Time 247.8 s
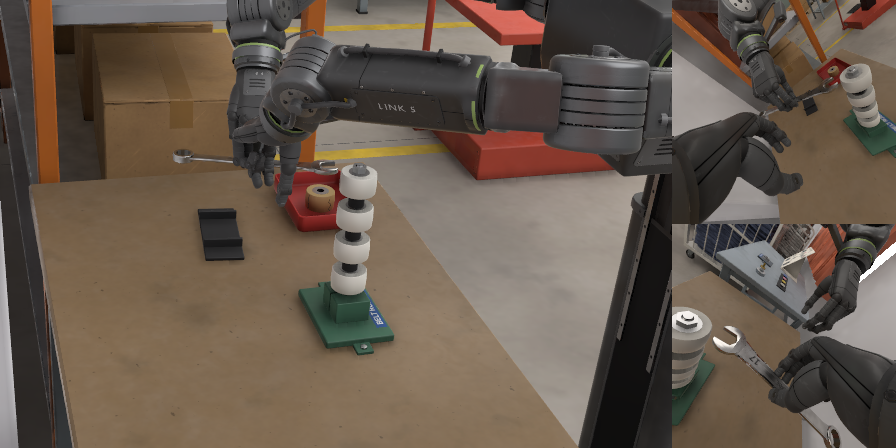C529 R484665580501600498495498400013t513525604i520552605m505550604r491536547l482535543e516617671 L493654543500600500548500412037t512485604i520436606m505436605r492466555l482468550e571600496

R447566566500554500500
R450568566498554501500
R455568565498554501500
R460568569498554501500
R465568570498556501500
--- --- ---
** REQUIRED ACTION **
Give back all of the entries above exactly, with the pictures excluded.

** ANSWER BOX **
Time 247.8 s
C529 R484665580501600498495498400013t513525604i520552605m505550604r491536547l482535543e516617671 L493654543500600500548500412037t512485604i520436606m505436605r492466555l482468550e571600496

R447566566500554500500
R450568566498554501500
R455568565498554501500
R460568569498554501500
R465568570498556501500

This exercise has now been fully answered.